Posted in audiObelisk, Reviews on March 2nd, 2018 by JJ Koczan

from beyond

Safe to say that the debut full-length from Austin, Texas, heavy rockers From Beyond has been a while in the making. Six years at least. The four-piece, who signed to Candlelight/Spinefarm last summer with word of getting the album out in the Fall, have set an April 20 release for what’s been dubbed The Band From Beyond with a clever sense of deceptiveness in that they are both actually called From Beyond and throughout the album they show an affinity for classic horror and sci-fi, and so the title works on that level as well, like some grainy black and white horror flick you end up watching in the middle of the night on a tube television during your formative years after everyone else has gone to bed, forever warping your young mind and REM patterns as you fall asleep on the couch with the flashing lights and screams peppering their way into your subconscious.

By the way, any band that starts calling out Coffin Joe titles — see “At Midnght” — is cool by me.
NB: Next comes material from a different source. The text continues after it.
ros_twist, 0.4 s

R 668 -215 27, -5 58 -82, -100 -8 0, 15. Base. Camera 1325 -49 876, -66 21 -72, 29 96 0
All told, The Band From Beyond teems with vibrancy at a vinyl-ready 42-minutes and 14 tracks, and while the band has put an obvious focus on getting the most out of individual songs — there are times where the record reads like a choose-your-adventure book as it moves from track to track, especially early on through direct-standout cuts like “The Fall to Earth,” “Blooming Sun” and “The Slip.” But intro pieces like “11:59,” which precedes the particularly Uncle Acidic (though one also gets shades of fellow Texans From Beyond The Band From BeyondVenomous Maximus) “At Midnight,” the opening “Invocation” that leads into “The Fall to Earth,” the acoustic “White Marble” ahead of the pre-outro finale “Black Mirror” — as well, of course, as the JohnCarpenter-horror-cinema synth that follows and rounds out on “Synthetic Skin Pt. 1,” mirroring the earlier “The Color into Space,” which complements and flows into “The Color out of Space, — and so on, serve a critical function in not only tying together with whichever cut they happen to lead into or out of, but also adding complexity to the some more straightforward arrangements from Rob (guitar, vocals, synth), Dave (guitar), Brooks (bass, vocals, synth) and Anthony (drums, vocals) and giving The Band From Beyond a more resonant full-album flow.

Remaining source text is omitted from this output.